Modern WisdomWhat Is The Fitness Menopause? | Modern Wisdom Podcast 173
At a glance
WHAT IT’S REALLY ABOUT
Escaping Bro Lifting: Navigating the ‘Fitness Menopause’ And Beyond
- The episode explores “fitness menopause” – the point where long-time gym bros and lifters become bored, disenchanted, or injured from years of bodybuilding-style training and begin questioning what they actually want from fitness. Chris Williamson and guests Jonny and Yusuf trace how a generation of Millennials got swept into low-skill, aesthetics-focused lifting via sites like T Nation and bodybuilding.com, only to later crave performance, health, and enjoyment over pure looks. They argue many people confuse liking exercise with liking bodybuilding and would be happier pivoting to other sports or modalities once basic strength and muscle are built. The conversation also covers injury-driven wake‑up calls, how goals shift with age, and why objective performance metrics beat purely subjective aesthetic judgment.
IDEAS WORTH REMEMBERING
5 ideasFitness menopause is the phase where long-time lifters outgrow bro-style bodybuilding.
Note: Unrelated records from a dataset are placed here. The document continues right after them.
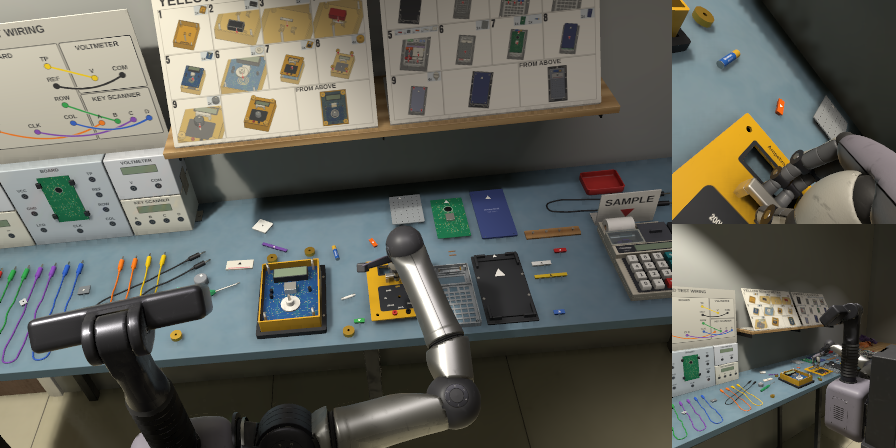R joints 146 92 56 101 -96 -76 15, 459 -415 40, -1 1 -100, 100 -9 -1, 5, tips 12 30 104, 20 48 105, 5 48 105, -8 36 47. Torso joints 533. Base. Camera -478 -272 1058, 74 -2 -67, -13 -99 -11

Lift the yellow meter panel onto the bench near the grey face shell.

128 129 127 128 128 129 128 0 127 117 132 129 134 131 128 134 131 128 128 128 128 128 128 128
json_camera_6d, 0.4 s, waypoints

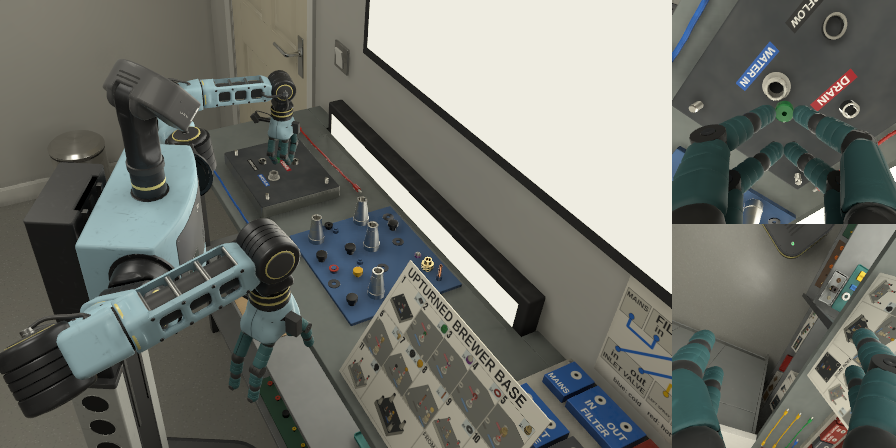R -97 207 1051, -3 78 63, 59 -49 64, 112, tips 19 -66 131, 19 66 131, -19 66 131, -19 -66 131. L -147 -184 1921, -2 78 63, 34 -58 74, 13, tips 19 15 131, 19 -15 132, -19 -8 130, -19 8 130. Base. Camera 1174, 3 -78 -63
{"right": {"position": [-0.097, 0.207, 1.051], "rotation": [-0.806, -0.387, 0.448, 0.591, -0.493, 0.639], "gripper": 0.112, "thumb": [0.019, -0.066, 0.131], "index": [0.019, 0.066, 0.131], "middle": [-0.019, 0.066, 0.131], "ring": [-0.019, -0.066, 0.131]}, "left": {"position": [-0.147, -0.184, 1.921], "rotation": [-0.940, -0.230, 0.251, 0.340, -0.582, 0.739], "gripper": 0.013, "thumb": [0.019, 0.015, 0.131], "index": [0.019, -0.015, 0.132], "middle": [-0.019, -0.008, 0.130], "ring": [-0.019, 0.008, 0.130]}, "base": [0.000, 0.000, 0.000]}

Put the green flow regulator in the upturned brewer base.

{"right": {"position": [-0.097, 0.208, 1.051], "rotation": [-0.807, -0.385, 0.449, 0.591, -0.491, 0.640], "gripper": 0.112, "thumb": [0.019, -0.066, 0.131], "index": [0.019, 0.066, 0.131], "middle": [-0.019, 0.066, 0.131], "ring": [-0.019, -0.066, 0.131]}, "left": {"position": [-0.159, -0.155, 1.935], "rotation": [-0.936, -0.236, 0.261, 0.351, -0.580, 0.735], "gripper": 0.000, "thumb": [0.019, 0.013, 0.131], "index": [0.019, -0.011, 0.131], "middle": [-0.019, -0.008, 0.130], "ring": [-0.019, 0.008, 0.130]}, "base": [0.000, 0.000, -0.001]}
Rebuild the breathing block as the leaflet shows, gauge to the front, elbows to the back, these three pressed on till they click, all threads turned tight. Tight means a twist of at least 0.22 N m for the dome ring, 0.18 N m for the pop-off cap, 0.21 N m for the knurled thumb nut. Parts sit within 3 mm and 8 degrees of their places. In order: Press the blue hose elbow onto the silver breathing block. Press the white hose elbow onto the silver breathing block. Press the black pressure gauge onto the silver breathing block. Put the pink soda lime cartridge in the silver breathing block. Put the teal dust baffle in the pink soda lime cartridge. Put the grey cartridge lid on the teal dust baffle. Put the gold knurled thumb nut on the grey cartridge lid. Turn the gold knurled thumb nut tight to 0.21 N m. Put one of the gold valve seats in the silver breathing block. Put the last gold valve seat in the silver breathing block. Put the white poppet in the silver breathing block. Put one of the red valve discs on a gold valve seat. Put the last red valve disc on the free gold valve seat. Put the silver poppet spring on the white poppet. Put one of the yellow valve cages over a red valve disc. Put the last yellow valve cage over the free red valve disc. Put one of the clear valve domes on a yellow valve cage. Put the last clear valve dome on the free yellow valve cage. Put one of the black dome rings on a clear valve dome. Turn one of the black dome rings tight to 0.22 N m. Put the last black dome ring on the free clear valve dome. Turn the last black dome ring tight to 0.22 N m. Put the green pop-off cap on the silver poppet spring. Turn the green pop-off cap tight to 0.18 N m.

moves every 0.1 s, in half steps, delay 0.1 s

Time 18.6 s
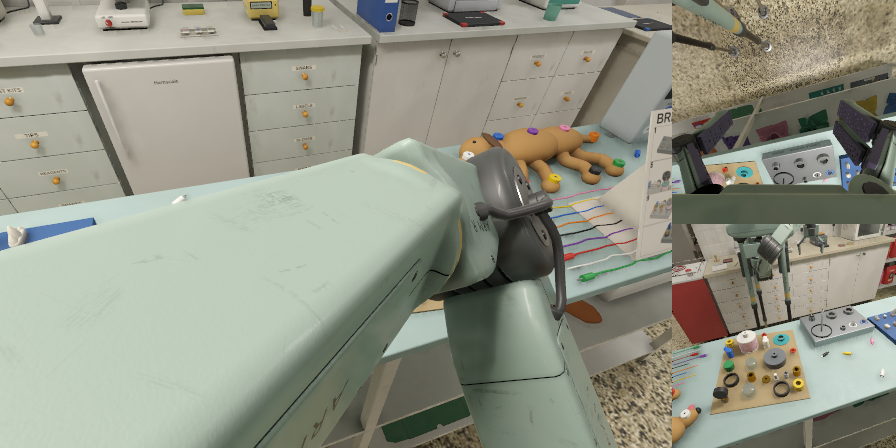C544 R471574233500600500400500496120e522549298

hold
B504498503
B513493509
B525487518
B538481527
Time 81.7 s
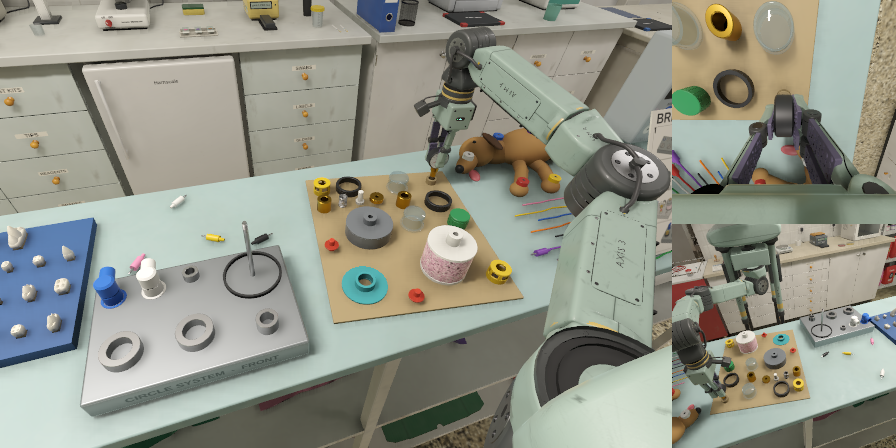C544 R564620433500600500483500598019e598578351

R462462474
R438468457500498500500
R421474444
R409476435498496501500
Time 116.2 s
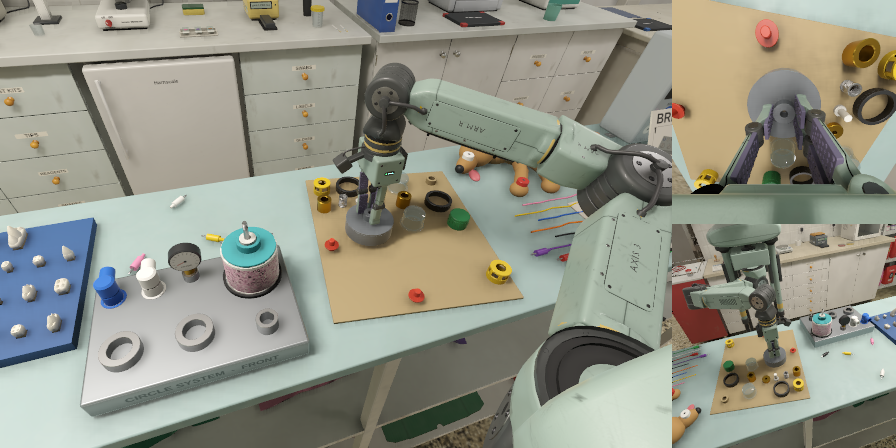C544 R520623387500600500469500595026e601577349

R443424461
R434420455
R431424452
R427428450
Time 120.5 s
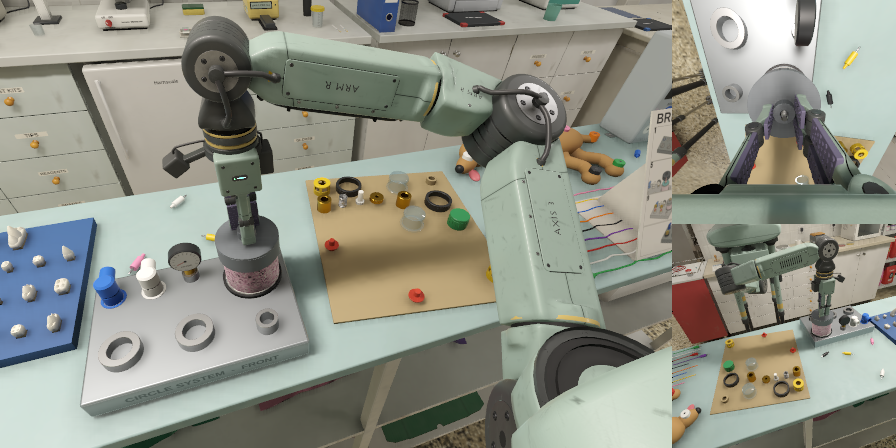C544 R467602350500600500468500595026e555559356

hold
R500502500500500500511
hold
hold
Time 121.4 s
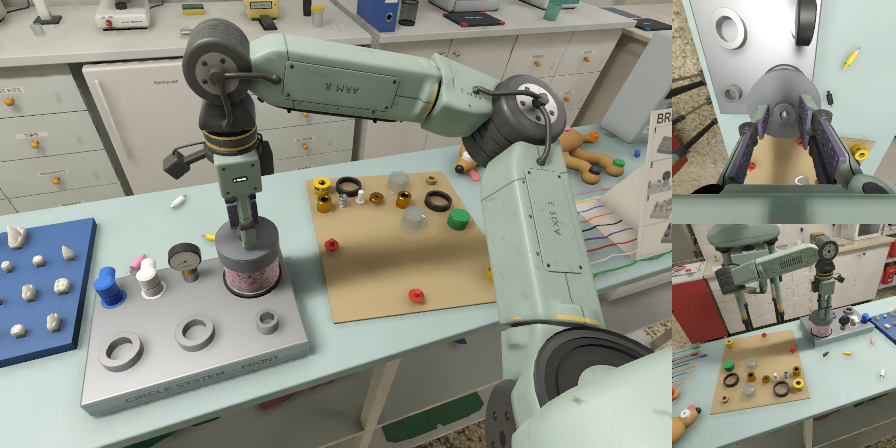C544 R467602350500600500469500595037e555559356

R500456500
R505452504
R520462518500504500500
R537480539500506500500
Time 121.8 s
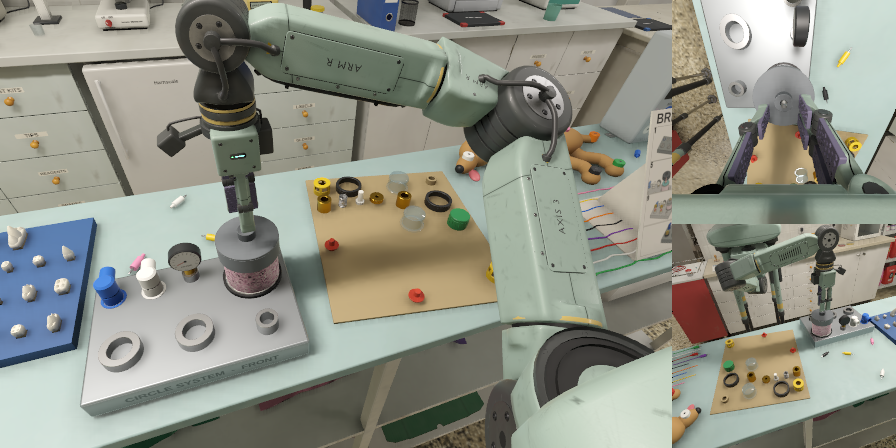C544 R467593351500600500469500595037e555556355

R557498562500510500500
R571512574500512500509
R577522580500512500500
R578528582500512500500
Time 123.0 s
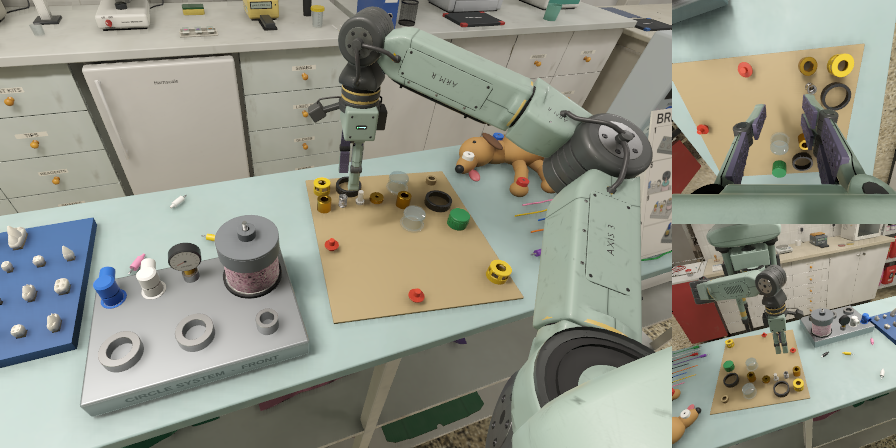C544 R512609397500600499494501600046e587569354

After years of chest days, curls, and chasing aesthetics, many lifters hit their late 20s–30s, get bored, feel unfit, or accumulate injuries, and realize their current style of training is no longer fulfilling or sustainable.
Bodybuilding is popular because it’s low-skill, low-barrier, and highly rewarding socially.
You can teach a total beginner to do biceps curls quickly, get visible ‘pump’ rewards, and set your own standards for form, which makes it psychologically easier than complex sports like Olympic lifting or running-based sports.
Most people don’t love bodybuilding; they love what they think it will give them.
The hosts stress that many attach to a training style because of promised outcomes—abs, big lifts, social media validation—not because they genuinely enjoy the training itself, which explains why big goals often feel anticlimactic once achieved.
Objective performance goals age better than purely aesthetic ones.
Sports like powerlifting, CrossFit, or endurance events provide clear, external metrics (weights, times, reps) so you know you’re progressing, whereas bodybuilding relies on subjective judgment from yourself or judges, which can be psychologically draining.
A basic strength and muscle foundation is still essential before branching out.
They argue that most untrained people would massively improve health, injury risk, and quality of life by building enough muscle and strength to do bodyweight squats, push-ups, and basic barbell work before worrying about complex sports or ‘fitness menopause.’
WORDS WORTH SAVING
5 quotesDo you like bodybuilding training, or do you like exercise? Because those are not the same thing.
— Chris Williamson
Everybody wants to be a bodybuilder, but nobody wants to lift no heavy-ass weight.
— Yusuf (quoting Ronnie Coleman and expanding on it)
I would much sooner not be bothered about being lean because I’ve been lean, than not be bothered about being lean because I gave up.
— Chris Williamson
It’s one of the most depressing things about bodybuilding as a sport that… the way it’s ultimately judged is by a subjective panel of judges’ preference.
— Yusuf
If you’ve been training less than two, three years, you are nowhere near the fitness menopause.